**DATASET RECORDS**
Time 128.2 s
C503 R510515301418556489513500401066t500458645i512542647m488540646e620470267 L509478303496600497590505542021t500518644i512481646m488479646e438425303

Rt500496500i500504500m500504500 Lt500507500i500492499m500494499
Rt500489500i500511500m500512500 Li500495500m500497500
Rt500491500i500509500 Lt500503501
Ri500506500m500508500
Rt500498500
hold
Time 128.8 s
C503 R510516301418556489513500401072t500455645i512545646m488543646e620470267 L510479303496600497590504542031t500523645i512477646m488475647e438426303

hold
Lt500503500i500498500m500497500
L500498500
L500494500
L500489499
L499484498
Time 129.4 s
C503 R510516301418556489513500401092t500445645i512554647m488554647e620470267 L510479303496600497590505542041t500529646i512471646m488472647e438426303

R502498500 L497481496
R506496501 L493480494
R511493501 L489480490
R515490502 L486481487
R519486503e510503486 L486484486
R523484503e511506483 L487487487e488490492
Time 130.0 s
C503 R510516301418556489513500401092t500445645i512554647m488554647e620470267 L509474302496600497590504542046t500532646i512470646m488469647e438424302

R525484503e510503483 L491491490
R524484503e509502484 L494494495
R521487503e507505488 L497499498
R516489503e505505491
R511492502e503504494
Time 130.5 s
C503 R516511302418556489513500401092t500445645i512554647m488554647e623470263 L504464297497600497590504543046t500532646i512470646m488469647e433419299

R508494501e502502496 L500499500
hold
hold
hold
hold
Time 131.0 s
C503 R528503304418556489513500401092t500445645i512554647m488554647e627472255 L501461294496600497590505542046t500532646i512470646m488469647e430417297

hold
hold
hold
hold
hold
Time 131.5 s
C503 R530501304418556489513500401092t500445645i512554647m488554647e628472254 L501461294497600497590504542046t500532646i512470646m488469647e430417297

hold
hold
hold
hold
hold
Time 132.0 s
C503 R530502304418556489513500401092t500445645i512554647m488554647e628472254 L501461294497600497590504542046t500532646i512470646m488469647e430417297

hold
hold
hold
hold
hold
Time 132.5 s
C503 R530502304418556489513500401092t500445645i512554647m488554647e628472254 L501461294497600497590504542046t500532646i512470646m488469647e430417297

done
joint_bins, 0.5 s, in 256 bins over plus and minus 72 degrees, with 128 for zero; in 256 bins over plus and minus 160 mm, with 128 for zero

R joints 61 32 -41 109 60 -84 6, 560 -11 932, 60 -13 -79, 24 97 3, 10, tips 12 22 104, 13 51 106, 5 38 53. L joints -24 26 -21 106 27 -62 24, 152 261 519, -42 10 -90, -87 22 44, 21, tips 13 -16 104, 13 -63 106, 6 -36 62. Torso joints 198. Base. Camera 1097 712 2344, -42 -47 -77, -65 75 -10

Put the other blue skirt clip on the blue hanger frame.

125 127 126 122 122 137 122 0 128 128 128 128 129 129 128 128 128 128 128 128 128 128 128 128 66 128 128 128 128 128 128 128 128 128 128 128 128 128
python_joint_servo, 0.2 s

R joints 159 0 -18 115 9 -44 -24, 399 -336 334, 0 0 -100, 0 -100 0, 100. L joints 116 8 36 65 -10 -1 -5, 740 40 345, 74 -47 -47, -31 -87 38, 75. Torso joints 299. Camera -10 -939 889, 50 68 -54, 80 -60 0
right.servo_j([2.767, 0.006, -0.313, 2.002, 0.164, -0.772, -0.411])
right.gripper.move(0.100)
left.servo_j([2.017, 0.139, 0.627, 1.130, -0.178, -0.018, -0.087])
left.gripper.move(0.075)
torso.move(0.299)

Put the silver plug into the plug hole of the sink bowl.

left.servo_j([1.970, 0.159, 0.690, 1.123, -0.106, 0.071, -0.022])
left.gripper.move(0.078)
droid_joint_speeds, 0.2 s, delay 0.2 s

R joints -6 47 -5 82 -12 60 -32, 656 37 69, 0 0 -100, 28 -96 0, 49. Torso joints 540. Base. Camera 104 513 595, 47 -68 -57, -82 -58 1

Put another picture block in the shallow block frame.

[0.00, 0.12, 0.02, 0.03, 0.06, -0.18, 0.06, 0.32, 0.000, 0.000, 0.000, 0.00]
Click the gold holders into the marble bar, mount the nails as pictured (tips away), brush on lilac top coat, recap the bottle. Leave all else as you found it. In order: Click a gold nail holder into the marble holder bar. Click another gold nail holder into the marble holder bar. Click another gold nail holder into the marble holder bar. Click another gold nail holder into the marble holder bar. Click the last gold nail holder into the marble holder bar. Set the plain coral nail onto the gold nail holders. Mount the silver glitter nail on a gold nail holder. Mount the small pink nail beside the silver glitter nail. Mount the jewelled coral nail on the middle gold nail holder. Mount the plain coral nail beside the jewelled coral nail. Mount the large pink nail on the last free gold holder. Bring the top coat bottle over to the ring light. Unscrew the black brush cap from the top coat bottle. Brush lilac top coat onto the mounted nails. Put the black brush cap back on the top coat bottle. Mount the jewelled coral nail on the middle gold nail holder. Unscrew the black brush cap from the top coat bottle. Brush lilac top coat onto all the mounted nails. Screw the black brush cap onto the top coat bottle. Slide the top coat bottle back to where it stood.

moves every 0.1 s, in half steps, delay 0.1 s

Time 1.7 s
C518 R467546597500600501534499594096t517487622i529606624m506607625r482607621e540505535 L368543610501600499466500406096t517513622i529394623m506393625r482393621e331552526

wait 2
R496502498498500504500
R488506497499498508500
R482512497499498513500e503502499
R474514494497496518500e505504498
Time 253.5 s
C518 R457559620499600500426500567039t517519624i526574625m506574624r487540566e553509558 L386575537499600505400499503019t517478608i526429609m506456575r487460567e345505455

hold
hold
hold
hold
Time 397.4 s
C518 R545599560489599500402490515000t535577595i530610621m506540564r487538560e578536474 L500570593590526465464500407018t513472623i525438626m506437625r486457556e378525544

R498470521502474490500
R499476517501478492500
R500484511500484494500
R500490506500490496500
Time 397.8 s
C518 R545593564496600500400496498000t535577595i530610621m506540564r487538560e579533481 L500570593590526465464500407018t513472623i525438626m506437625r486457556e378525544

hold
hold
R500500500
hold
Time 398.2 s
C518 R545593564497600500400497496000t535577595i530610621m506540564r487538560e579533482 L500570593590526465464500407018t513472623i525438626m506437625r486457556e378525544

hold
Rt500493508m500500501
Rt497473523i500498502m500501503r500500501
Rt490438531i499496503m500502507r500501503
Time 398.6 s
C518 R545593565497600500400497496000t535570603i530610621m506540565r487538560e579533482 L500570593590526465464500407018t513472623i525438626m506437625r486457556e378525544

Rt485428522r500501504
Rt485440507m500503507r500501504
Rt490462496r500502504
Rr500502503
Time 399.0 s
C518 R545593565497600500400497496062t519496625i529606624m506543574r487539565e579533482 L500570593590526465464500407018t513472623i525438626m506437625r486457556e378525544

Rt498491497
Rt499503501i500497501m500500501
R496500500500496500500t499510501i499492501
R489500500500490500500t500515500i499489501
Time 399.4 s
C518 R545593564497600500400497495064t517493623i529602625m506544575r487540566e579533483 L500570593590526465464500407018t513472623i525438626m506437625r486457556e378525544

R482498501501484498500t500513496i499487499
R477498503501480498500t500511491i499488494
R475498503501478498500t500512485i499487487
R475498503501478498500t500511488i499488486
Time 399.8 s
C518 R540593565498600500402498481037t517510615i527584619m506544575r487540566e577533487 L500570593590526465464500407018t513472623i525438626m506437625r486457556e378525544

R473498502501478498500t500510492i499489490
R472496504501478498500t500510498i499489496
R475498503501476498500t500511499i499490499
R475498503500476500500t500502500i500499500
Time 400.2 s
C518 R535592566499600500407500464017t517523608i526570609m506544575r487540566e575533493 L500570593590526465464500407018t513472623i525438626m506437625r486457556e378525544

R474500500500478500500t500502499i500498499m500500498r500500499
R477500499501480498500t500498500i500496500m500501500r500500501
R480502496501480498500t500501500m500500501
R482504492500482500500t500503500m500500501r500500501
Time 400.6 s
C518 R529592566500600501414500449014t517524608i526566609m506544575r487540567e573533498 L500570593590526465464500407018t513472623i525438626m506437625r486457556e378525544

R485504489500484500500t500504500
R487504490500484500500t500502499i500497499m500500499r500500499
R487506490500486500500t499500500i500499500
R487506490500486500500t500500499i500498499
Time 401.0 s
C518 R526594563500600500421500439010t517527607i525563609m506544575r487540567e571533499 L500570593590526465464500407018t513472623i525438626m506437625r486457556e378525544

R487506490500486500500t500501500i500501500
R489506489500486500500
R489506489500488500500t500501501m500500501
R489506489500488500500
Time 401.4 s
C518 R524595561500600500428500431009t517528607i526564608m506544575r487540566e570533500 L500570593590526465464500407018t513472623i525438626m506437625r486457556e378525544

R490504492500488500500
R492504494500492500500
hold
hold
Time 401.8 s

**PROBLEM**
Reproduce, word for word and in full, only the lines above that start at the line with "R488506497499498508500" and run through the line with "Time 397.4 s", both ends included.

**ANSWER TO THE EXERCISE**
R488506497499498508500
R482512497499498513500e503502499
R474514494497496518500e505504498
Time 253.5 s
C518 R457559620499600500426500567039t517519624i526574625m506574624r487540566e553509558 L386575537499600505400499503019t517478608i526429609m506456575r487460567e345505455

hold
hold
hold
hold
Time 397.4 s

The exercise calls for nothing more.